Our next question comes from the line of Robert Mertens of TD Cowen.
This is Rob Mertens on for Krish. You mentioned the better-than-expected gross margins in the Probe Card business, largely due to higher volumes and maybe around 200 basis points or so attributed to the mix. Was the positive mix largely the high-bandwidth memory increase? Or more of a general mix throughout both the foundry logic and memory end markets?
So if you refer to Q2, we were right on spot, right? So gross margin was 45.3% versus midpoint of the outlook of 45%. So I'm not sure what miss you refer to.
Sorry, just in terms of the gross margins, I thought I heard 2/3 driven by volumes and 1/3 driven by mix. I'm not really sure.
That's the increase from Q1. So Q1 gross margin, if you recall, was in the high 30s, 38.7%. So the increase from Q1 to Q2 from the 38.7% to the 45.3%, 2/3 of it relates to volume and about 1/3 to mix. And that change in mix is more HBM, more foundry and logic Q2 over Q1.
Okay. And then could you just provide a little more color on the progress with qualifications of MEMS-based probe cards for GPU tests and maybe what the size of the market opportunity could look like?
Yes. I think sizing it is interesting. Maybe to get everybody on the same page, as the largest GPU manufacturer transitions to advanced packaging, primarily CoWoS at the world's largest foundry, that requires MEMS probe cards, right? The legacy probe cards they use for monolithic GPUs no longer work.
And so we are in a qualification process there. I'd say our major competitor is -- has been ahead of us and has got the initial business, kind of what we've been more focused on HBM and that opportunity. But it's a strategic imperative us to qualify there here in 2024 and make some progress.
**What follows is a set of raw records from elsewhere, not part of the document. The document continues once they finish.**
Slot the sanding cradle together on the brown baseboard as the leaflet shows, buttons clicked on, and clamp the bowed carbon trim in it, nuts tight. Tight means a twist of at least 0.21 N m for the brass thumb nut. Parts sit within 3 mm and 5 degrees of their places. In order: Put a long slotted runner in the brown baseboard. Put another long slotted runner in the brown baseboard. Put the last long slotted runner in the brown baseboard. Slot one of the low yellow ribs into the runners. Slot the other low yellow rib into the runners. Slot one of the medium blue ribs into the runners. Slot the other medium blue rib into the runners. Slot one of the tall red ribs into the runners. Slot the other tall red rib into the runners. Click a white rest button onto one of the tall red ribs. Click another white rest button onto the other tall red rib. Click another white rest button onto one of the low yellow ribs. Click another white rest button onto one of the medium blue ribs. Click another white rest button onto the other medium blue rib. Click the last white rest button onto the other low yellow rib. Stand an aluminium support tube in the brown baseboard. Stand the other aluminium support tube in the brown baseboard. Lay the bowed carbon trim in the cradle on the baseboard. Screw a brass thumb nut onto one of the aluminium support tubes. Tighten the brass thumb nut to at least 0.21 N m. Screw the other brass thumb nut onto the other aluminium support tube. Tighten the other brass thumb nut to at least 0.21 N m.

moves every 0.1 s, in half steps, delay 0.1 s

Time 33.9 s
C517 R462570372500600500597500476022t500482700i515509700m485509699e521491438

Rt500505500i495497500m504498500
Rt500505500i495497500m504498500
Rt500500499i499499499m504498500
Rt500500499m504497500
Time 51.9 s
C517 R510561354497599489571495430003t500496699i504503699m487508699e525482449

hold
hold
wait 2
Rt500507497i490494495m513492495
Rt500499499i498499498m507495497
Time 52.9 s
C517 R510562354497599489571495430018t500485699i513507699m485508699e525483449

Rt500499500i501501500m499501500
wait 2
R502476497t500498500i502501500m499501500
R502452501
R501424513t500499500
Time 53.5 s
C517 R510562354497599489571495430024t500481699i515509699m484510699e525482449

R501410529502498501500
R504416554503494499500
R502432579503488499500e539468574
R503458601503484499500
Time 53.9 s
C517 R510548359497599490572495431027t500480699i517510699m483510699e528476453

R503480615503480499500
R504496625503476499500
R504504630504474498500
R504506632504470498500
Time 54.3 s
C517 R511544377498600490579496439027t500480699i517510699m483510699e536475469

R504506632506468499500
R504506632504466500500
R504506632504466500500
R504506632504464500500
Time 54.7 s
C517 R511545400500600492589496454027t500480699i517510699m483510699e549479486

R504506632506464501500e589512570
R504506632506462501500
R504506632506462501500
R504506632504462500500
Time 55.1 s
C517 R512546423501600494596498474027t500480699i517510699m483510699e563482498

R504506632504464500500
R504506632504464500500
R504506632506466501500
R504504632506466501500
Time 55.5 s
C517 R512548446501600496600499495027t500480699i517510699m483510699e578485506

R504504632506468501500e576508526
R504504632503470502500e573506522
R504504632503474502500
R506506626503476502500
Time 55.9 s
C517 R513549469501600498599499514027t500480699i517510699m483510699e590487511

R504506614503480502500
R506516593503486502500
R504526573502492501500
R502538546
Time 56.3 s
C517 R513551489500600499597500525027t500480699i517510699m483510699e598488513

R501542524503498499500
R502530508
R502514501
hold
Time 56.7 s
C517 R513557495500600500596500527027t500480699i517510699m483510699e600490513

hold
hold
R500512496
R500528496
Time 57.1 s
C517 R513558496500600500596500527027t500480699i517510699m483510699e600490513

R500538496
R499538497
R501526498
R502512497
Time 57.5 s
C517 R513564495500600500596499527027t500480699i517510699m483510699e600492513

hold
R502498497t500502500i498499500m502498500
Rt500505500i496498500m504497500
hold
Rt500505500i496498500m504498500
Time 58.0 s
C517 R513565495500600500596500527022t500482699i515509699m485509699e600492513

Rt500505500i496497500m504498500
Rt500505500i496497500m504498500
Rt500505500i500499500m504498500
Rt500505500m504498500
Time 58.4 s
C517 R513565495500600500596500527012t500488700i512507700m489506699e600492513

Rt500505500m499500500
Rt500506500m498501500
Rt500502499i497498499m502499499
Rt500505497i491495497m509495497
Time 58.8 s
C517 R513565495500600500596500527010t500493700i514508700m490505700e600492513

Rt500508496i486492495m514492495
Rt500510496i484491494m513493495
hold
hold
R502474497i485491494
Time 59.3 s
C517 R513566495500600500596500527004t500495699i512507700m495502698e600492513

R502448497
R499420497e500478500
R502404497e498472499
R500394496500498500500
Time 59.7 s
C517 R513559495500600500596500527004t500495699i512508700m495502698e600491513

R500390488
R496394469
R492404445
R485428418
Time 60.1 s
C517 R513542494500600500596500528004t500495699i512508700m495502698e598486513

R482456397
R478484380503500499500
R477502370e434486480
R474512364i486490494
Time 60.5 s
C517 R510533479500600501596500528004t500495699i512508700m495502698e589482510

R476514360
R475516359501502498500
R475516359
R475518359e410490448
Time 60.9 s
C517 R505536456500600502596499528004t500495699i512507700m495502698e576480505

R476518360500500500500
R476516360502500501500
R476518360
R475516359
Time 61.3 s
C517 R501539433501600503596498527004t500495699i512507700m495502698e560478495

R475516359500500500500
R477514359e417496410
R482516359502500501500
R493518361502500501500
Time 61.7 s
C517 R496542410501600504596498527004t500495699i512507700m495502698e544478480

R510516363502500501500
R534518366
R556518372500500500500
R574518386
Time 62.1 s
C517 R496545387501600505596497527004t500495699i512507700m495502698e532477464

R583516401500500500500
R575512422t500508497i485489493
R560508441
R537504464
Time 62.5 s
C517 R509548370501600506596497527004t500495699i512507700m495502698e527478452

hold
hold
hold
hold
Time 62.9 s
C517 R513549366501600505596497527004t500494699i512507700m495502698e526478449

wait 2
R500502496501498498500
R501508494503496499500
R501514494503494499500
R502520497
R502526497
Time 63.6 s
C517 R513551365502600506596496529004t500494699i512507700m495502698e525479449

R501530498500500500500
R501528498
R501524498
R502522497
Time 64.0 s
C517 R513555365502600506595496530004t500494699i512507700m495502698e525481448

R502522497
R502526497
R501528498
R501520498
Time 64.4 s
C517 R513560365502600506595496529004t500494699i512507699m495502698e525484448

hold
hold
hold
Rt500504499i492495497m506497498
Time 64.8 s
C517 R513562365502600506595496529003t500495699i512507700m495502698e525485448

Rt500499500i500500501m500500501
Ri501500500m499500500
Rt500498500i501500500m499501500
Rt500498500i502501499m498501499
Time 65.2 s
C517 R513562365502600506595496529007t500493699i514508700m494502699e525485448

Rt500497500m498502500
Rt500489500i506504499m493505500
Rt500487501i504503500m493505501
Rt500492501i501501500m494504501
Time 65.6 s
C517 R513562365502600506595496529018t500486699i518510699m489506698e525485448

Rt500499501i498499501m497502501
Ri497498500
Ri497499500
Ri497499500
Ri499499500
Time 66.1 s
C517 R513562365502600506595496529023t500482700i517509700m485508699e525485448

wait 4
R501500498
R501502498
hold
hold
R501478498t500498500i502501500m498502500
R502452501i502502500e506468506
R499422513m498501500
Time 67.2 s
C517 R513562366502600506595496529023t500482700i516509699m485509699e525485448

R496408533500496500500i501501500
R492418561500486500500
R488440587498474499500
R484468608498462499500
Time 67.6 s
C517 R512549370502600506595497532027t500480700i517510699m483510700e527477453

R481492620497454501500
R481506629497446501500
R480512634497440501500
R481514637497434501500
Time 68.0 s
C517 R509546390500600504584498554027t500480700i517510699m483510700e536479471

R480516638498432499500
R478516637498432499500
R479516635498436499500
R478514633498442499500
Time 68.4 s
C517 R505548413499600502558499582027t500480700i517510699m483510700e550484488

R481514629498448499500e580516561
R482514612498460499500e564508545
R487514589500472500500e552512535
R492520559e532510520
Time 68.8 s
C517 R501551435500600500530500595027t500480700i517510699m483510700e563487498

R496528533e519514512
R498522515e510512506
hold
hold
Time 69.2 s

I do think, again, relatively difficult to size the opportunity. But as you heard from some of the memory manufacturers, there's an interesting asymmetry associated with some of these AI products where the amount of memory in the package is almost 10x that of the GPUs. And so for unit-driven businesses like ours, HBM becomes a much more compelling opportunity. That's not to diminish the importance of qualifying during this important transition of GPUs to meeting MEMS-based technologies for probe, but we like, obviously, the exposure to HBM as well.
Thank you. I would now like to turn the conference back to Mike Slessor for closing remarks. Sir?
All right. Thanks, everybody, for joining us today. We've got a couple of conferences in late August and early September that we hope to see you at.
Until then, take care.
This concludes today's conference call. Thank you for participating. You may now disconnect.